Эта же важнейшая идея оставалась неизменной на протяжении веков последующих исторических потрясений: досуг был центром тяжести жизни, состоянием по умолчанию, в котором работа была иногда неизбежным прерыванием. Даже обременительная жизнь средневековых английских крестьян была наполнена досугом: она протекала в соответствии с календарем, в котором преобладали религиозные праздники и дни святых, а также многодневные деревенские фестивали, известные как "эль", отмечавшие такие знаменательные события, как браки и смерти. (Или менее знаменательные, например, ежегодное ягнение, когда овцы дают потомство - любой повод напиться). Некоторые историки утверждают, что средний сельский житель в XVI веке работал всего около 150 дней в году, и хотя эти цифры оспариваются, никто не сомневается, что досуг занимал центральное место в жизни почти каждого человека. Кроме всего прочего, хотя все эти развлечения могли быть веселыми, они не были совсем необязательными. Люди испытывали сильное социальное давление, чтобы не работать постоянно: вы соблюдали религиозные праздники, потому что этого требовала церковь; а в тесной деревне нелегко было бы уклониться и от других праздников. Еще одним результатом стало то, что в те дни, которые люди проводили на работе, в щели просачивалось ощущение праздности. "Трудящийся человек, - жаловался епископ Даремский Джеймс Пилкингтон примерно в 1570 году, - отдыхает долго, с самого утра; значительная часть дня проходит до того, как он приступит к своей работе. Затем он должен позавтракать, хотя и не заработал его, в привычный час, иначе будет недовольство и ропот... В полдень он должен поспать, а после обеда - попить, на что тратится большая часть дня".
Но индустриализация, катализатором которой стало распространение менталитета с часовым графиком, сместила все это. Фабрики и заводы требовали скоординированного труда сотен людей с почасовой оплатой, и в результате досуг стал резко отделяться от работы. Негласно рабочим предлагалась сделка: в свободное от работы время можно было делать все, что угодно, если это не вредило, а желательно повышало вашу полезность на работе. (Так что в том, что высшие классы выражали ужас по поводу увлечения низших классов джином, был мотив выгоды: приход на работу с похмельем, потому что вы потратили свое свободное время на пьянство, был нарушением сделки). В каком-то узком смысле эта новая ситуация оставляла рабочих людей более свободными, чем прежде, поскольку их досуг был более подлинно их собственным, чем когда церковь и община диктовали им почти все, что они с ним делали. Но в то же время установилась новая иерархия. Теперь работа должна была рассматриваться как реальный смысл существования; досуг был лишь возможностью восстановления и пополнения сил для дальнейшей работы. Проблема заключалась в том, что для рядового работника фабрики или завода промышленный труд не был достаточно осмысленным, чтобы стать смыслом существования: вы занимались им ради денег, а не ради внутреннего удовлетворения. Поэтому теперь вся жизнь - и работа, и досуг - должна была цениться ради чего-то другого, в будущем, а не сама по себе.
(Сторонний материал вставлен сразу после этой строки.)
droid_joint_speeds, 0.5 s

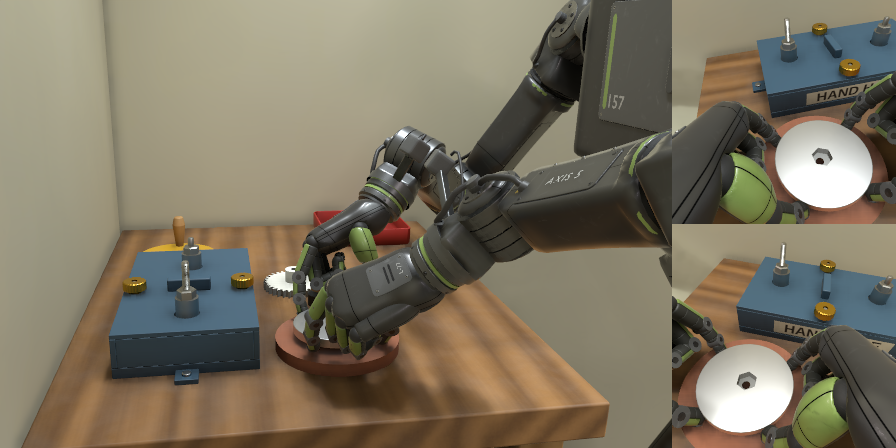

По иронии судьбы, профсоюзные лидеры и реформаторы труда, выступавшие за увеличение свободного времени и в итоге добившиеся введения восьмичасового рабочего дня и двухдневных выходных, способствовали закреплению этого инструментального отношения к досугу, согласно которому он может быть оправдан только на основании чего-то, кроме чистого удовольствия. Они утверждали, что работники будут использовать любое дополнительное свободное время, которое им предоставят, для самосовершенствования, образования и культурного развития - другими словами, они будут использовать его не только для отдыха. Но есть что-то душераздирающее в словах рабочих-текстильщиков из Массачусетса XIX века, которые рассказали одному исследователю, чем бы они на самом деле хотели заняться, получив больше свободного времени: "Оглядеться вокруг и посмотреть, что происходит". Они жаждали настоящего досуга, а не другого вида производительности. Они хотели того, что позже назовет смелый марксист Пол Лафарг в названии своего самого известного памфлета "Право быть ленивым".
От всего этого мы унаследовали глубоко причудливое представление о том, что значит "хорошо" проводить свободное время, и, наоборот, что считается пустой тратой времени. При таком взгляде на время все, что не создает некую ценность для будущего, по определению является простым бездельем. Отдых допустим, но только для того, чтобы восстановить силы для работы или, возможно, для какой-то другой формы самосовершенствования. Становится трудно наслаждаться моментом отдыха только ради него самого, без учета каких-либо потенциальных будущих выгод, потому что отдых, не имеющий инструментальной ценности, кажется расточительным.